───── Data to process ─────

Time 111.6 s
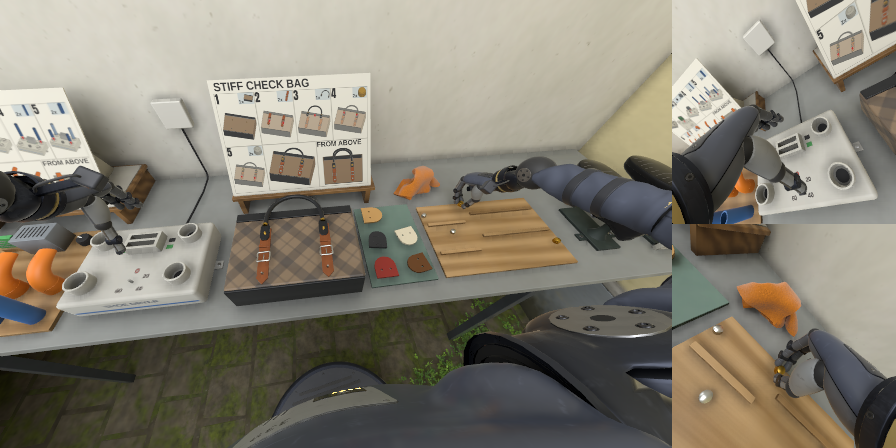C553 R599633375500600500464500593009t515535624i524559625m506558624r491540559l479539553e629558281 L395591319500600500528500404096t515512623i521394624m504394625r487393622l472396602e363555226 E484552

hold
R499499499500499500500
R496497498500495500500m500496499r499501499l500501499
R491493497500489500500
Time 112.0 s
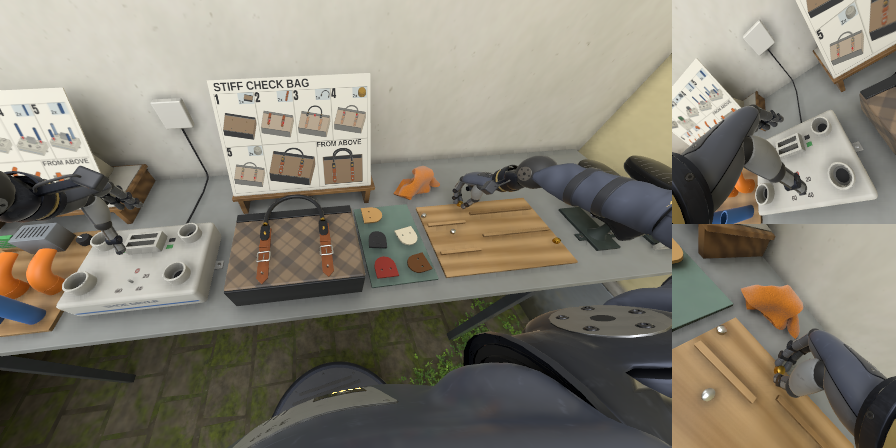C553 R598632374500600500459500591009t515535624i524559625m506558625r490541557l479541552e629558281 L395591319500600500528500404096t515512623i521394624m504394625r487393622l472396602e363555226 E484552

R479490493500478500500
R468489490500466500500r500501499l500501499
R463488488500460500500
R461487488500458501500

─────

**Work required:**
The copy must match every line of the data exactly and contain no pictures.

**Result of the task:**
Time 111.6 s
C553 R599633375500600500464500593009t515535624i524559625m506558624r491540559l479539553e629558281 L395591319500600500528500404096t515512623i521394624m504394625r487393622l472396602e363555226 E484552

hold
R499499499500499500500
R496497498500495500500m500496499r499501499l500501499
R491493497500489500500
Time 112.0 s
C553 R598632374500600500459500591009t515535624i524559625m506558625r490541557l479541552e629558281 L395591319500600500528500404096t515512623i521394624m504394625r487393622l472396602e363555226 E484552

R479490493500478500500
R468489490500466500500r500501499l500501499
R463488488500460500500
R461487488500458501500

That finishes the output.